I am sorry for the delay in answering your question, I just now saw it. I am familiar with the PANDAS work at NIH (http://intramural.nimh.nih.gov/pdn/web.htm), and I recently attended a conference where the research was critiqued. Keep in mind that this work is still young and controversial, and it is important for clinicians to be skeptical without ignoring a child's suffering. While strep may cause neurologically based changes in behavior, researchers do not know this for sure. The stress of having a painful strep throat may be enough to trigger increased compulsive behavior. While we do not really know at this point in time the true relationship between strep and behavior, the good news is that we do have effective ways of treating the symptoms.

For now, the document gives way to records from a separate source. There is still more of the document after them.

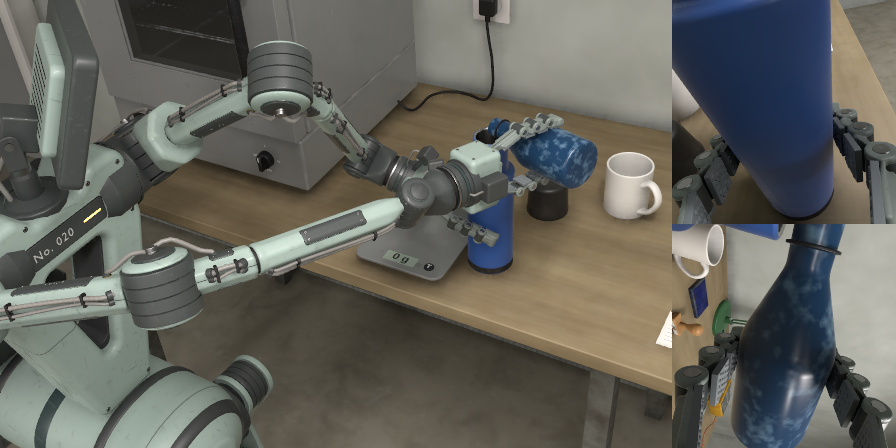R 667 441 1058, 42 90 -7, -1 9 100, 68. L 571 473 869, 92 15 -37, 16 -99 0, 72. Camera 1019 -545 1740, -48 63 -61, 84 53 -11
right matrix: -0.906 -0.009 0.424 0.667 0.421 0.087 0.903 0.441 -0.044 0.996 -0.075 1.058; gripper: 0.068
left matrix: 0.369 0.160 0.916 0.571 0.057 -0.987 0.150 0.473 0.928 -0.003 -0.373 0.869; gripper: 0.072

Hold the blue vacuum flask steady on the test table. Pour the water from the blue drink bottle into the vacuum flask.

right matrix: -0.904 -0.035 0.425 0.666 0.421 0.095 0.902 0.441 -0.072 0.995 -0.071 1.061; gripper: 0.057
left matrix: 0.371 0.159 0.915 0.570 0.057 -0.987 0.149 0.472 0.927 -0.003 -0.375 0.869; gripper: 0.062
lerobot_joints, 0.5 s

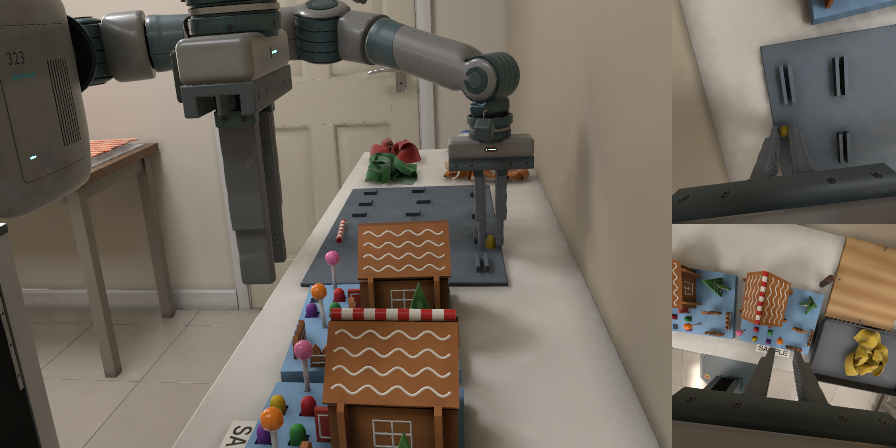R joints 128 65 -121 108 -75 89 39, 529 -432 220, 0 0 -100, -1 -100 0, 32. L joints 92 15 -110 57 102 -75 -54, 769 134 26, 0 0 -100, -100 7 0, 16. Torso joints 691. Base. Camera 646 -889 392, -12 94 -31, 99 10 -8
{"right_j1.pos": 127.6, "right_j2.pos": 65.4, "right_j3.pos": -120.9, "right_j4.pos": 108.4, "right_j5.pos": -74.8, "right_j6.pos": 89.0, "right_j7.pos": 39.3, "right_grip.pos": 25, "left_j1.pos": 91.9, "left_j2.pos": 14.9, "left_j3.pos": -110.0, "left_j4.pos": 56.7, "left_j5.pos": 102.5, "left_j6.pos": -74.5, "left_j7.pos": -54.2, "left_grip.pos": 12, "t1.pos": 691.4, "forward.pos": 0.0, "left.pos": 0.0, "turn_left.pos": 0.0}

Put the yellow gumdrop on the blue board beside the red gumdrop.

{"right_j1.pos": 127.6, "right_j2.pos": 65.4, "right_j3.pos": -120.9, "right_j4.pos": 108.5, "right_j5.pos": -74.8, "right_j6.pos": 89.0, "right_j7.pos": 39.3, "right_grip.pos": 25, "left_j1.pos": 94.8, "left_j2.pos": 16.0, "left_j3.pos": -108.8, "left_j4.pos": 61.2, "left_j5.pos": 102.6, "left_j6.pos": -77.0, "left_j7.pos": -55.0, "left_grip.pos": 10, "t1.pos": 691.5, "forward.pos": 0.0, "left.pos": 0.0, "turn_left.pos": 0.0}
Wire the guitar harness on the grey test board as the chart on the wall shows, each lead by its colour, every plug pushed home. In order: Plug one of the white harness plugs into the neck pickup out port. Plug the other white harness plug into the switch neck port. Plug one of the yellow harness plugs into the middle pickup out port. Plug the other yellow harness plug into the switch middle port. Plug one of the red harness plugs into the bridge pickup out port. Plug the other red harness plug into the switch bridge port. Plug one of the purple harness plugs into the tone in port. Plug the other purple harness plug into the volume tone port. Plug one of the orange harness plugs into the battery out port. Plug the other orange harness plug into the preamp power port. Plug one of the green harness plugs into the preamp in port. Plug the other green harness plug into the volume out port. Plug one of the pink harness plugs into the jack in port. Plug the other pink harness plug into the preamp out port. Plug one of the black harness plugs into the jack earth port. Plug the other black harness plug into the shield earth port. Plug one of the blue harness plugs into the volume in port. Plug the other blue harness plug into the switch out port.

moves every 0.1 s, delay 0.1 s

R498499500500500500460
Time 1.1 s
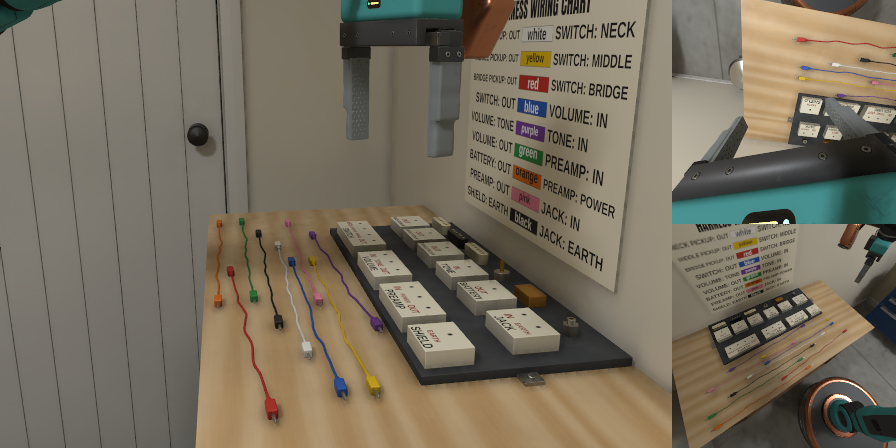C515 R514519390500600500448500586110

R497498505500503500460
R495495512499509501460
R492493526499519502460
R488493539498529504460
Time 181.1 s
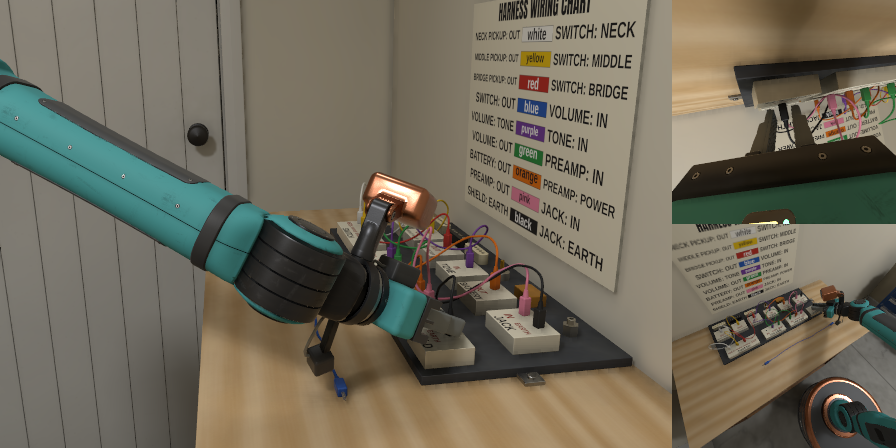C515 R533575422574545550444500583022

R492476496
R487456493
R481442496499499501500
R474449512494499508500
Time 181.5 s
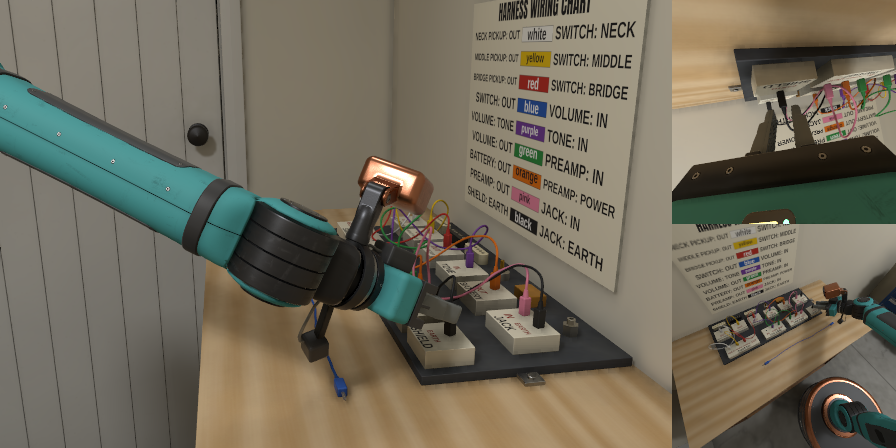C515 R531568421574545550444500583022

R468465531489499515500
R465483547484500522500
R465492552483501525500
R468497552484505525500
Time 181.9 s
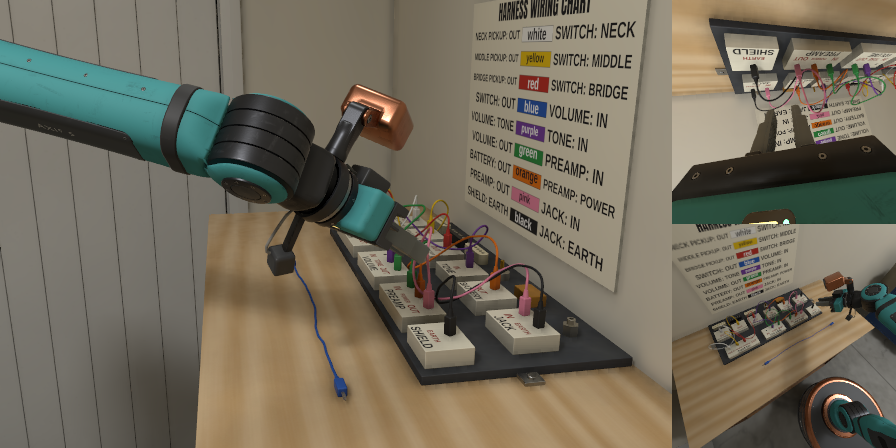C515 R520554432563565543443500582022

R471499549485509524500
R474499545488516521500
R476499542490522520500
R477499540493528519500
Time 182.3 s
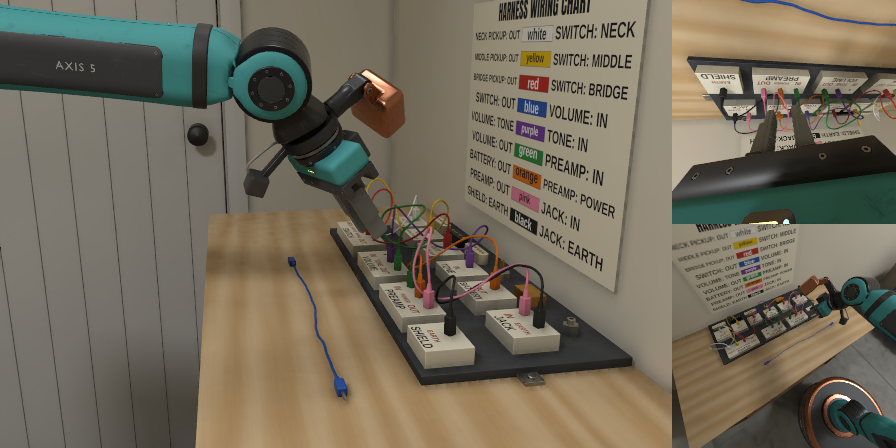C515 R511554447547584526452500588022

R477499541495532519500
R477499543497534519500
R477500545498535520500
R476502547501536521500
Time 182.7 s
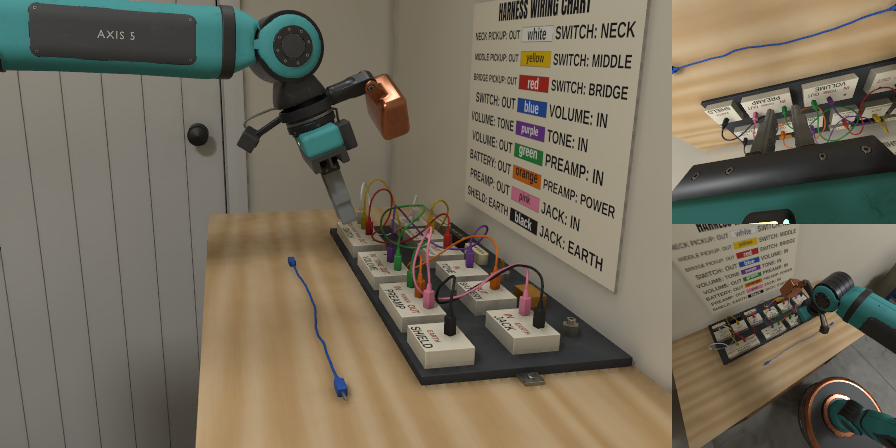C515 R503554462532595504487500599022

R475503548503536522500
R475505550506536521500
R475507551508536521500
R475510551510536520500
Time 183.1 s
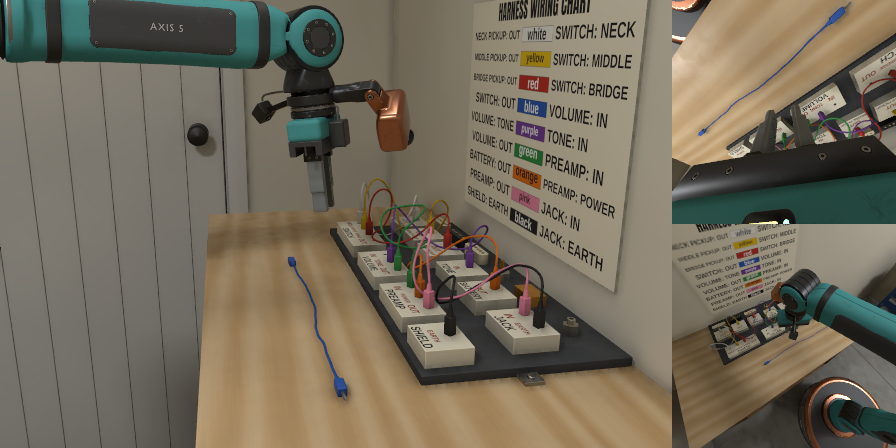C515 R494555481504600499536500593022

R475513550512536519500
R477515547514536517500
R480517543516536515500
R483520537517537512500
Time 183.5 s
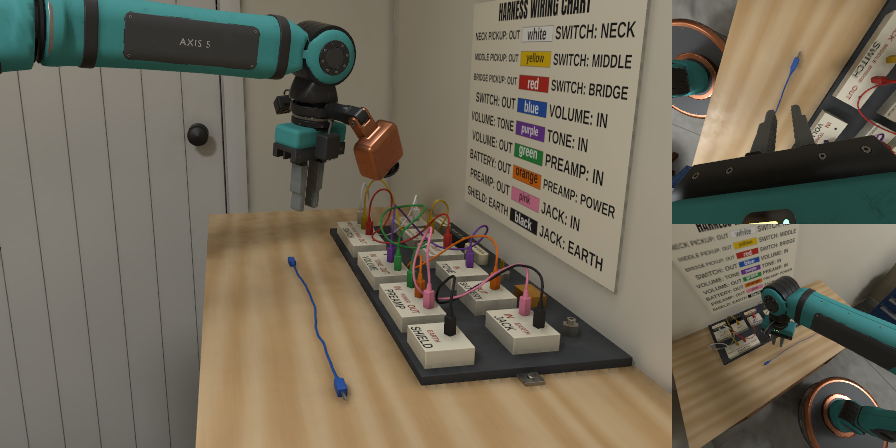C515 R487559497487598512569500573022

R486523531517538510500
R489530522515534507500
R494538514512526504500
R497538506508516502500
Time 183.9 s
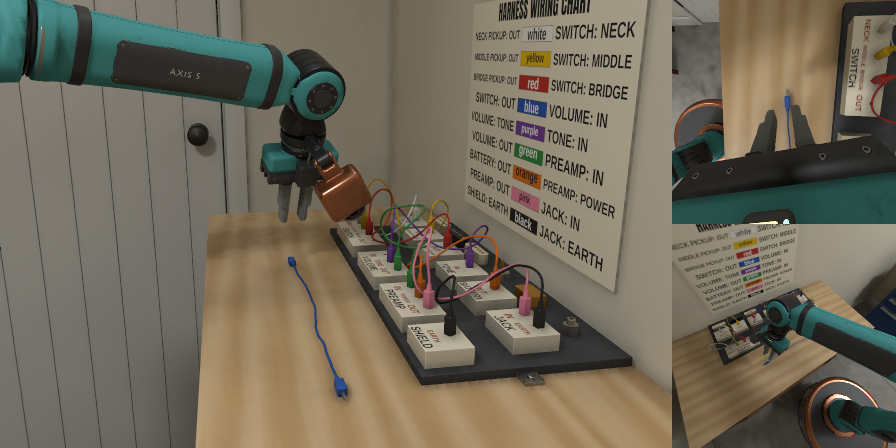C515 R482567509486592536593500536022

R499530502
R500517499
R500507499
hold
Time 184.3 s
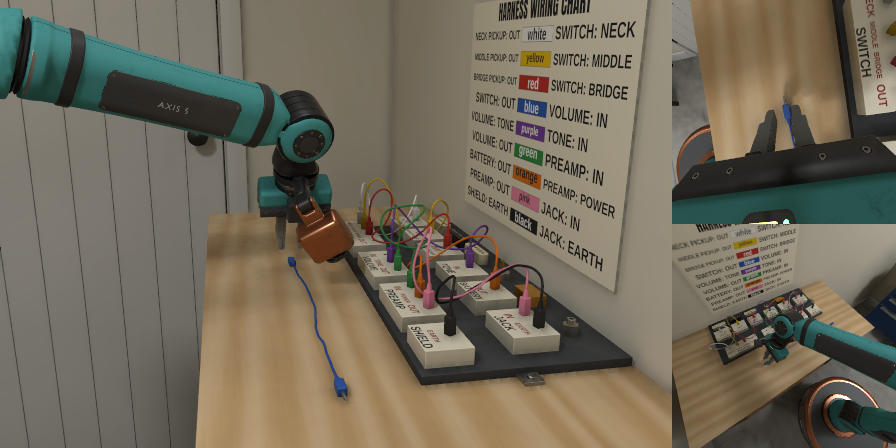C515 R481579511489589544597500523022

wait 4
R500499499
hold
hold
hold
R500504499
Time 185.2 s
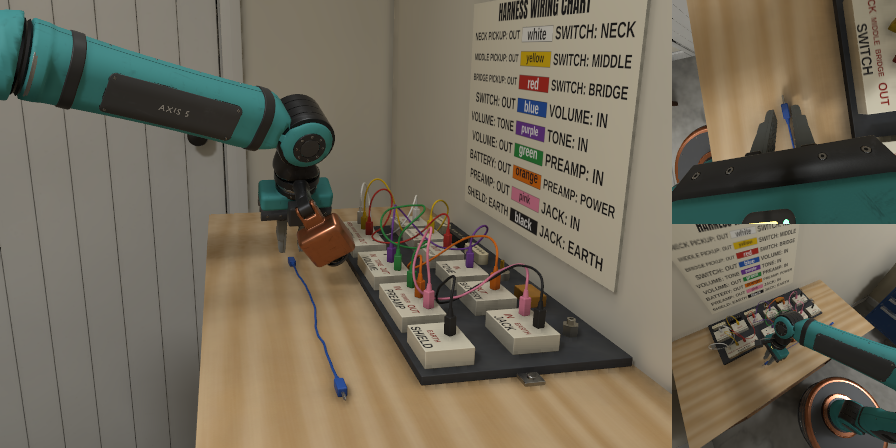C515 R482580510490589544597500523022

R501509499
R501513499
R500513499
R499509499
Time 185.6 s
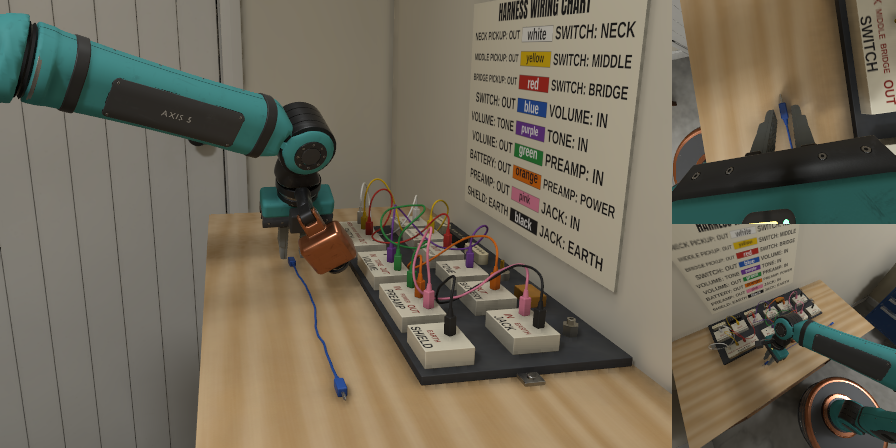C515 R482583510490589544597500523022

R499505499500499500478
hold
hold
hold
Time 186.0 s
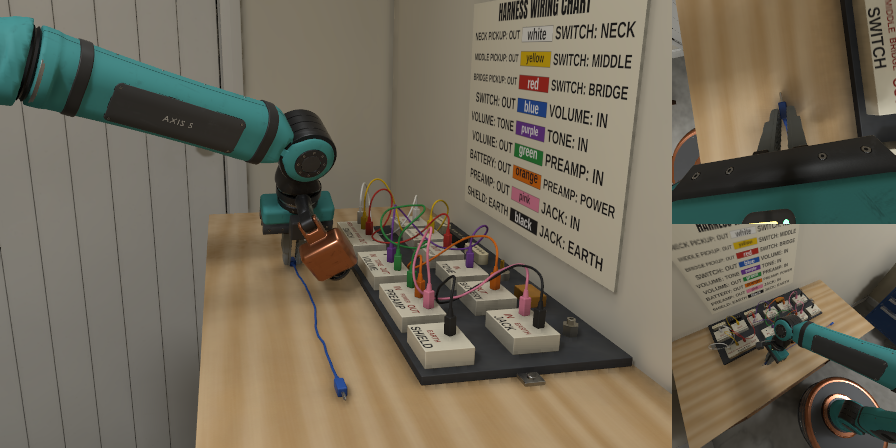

It sounds like the best thing you can do is to obtain a thorough neuropsychological assessment. I am not sure from your post how your son was diagnosed with PANDAS, but it will be very important to learn exactly what is happening with your son's behavior and thinking. Pediatric neuropsychologists can be found in major medical centers and in pediatric hospitals as well as private clinics. A neuropsychologist is a psychologist with advanced training in medical conditions that impact thinking, learning, behavior and emotions. Their testing is generally more in-depth than most psychological assessments, and the neuropsychologist will give you a very good understanding of your child and what he needs. Your pediatrician should be able to make a referral for the assessment. Keep in mind that the pediatrician's job is to diagnose and treat the step infections if indeed that is what is occurring, so if the doctor is doing that responsibly, then you should not need an expert in PANDAS to treat your son's infections.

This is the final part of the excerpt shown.